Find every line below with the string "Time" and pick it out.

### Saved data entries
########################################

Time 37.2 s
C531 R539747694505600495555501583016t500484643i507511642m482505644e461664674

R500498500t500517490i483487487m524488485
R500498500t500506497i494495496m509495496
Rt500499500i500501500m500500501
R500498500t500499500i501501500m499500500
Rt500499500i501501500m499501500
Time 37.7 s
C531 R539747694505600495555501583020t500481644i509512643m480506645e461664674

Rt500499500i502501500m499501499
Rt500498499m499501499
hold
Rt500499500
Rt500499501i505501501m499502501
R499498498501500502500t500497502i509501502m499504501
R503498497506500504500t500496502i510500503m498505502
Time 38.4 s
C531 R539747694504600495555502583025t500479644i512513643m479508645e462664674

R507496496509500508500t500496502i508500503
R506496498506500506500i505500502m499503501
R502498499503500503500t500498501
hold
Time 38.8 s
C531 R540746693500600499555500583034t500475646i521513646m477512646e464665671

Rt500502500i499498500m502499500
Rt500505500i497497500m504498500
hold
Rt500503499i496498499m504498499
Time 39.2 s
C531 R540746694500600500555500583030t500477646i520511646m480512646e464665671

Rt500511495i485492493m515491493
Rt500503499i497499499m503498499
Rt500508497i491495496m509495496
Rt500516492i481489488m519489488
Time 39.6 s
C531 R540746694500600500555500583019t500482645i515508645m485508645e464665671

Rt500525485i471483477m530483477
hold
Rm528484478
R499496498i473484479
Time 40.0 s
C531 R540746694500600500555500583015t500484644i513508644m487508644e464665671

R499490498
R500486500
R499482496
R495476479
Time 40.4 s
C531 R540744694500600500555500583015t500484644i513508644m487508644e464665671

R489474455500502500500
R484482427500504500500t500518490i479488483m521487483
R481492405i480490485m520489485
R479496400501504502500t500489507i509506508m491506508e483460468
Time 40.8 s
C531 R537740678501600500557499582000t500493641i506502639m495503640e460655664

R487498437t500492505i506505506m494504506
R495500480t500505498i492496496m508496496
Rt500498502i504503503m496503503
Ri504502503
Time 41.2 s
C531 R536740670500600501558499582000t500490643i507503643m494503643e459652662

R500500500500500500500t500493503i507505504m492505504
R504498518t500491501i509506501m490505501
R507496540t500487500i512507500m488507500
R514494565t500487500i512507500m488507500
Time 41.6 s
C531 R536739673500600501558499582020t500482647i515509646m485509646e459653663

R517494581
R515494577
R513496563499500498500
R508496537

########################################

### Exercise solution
Time 37.2 s
Time 37.7 s
Time 38.4 s
Time 38.8 s
Time 39.2 s
Time 39.6 s
Time 40.0 s
Time 40.4 s
Time 40.8 s
Time 41.2 s
Time 41.6 s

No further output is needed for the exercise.